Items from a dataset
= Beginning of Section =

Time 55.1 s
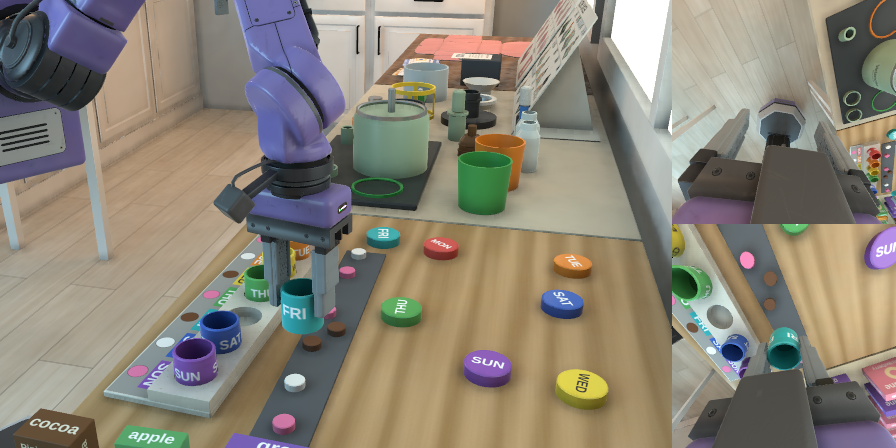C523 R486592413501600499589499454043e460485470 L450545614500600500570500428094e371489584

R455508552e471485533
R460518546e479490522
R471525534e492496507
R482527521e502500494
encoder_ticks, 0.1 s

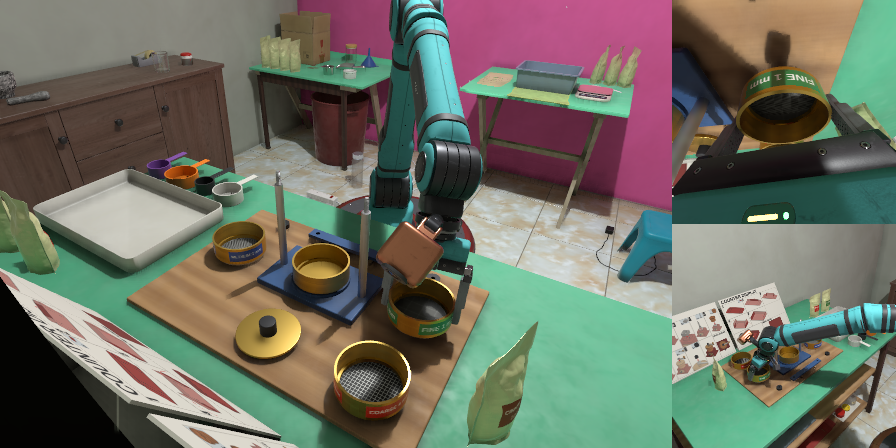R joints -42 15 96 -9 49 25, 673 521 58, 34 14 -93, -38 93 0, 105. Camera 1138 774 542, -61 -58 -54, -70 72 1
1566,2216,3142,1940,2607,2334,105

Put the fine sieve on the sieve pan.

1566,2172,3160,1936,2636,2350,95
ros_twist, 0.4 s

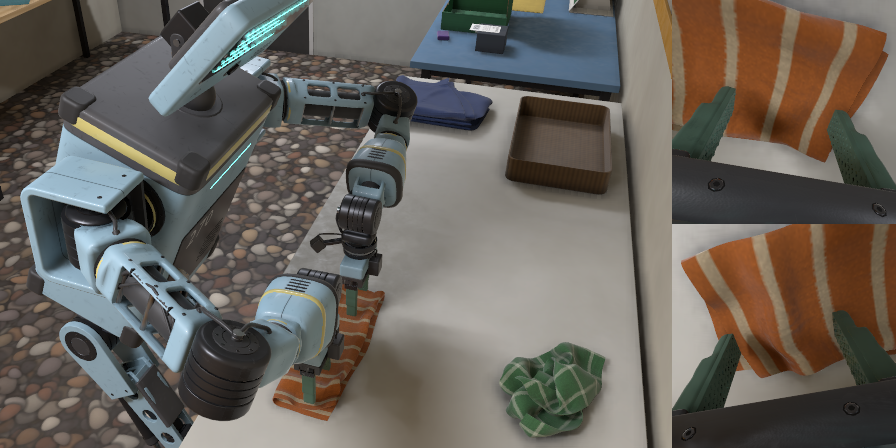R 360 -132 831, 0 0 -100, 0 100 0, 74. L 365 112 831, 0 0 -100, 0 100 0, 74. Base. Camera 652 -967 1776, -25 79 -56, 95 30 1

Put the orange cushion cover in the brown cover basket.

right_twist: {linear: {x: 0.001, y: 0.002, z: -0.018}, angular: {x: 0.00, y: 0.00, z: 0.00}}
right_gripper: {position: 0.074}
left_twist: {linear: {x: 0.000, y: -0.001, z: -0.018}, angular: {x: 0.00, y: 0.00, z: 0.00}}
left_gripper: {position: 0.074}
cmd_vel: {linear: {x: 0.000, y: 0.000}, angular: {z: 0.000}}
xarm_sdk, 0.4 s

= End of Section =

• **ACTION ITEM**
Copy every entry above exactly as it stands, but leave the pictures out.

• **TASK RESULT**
Time 55.1 s
C523 R486592413501600499589499454043e460485470 L450545614500600500570500428094e371489584

R455508552e471485533
R460518546e479490522
R471525534e492496507
R482527521e502500494
encoder_ticks, 0.1 s

R joints -42 15 96 -9 49 25, 673 521 58, 34 14 -93, -38 93 0, 105. Camera 1138 774 542, -61 -58 -54, -70 72 1
1566,2216,3142,1940,2607,2334,105

Put the fine sieve on the sieve pan.

1566,2172,3160,1936,2636,2350,95
ros_twist, 0.4 s

R 360 -132 831, 0 0 -100, 0 100 0, 74. L 365 112 831, 0 0 -100, 0 100 0, 74. Base. Camera 652 -967 1776, -25 79 -56, 95 30 1

Put the orange cushion cover in the brown cover basket.

right_twist: {linear: {x: 0.001, y: 0.002, z: -0.018}, angular: {x: 0.00, y: 0.00, z: 0.00}}
right_gripper: {position: 0.074}
left_twist: {linear: {x: 0.000, y: -0.001, z: -0.018}, angular: {x: 0.00, y: 0.00, z: 0.00}}
left_gripper: {position: 0.074}
cmd_vel: {linear: {x: 0.000, y: 0.000}, angular: {z: 0.000}}
xarm_sdk, 0.4 s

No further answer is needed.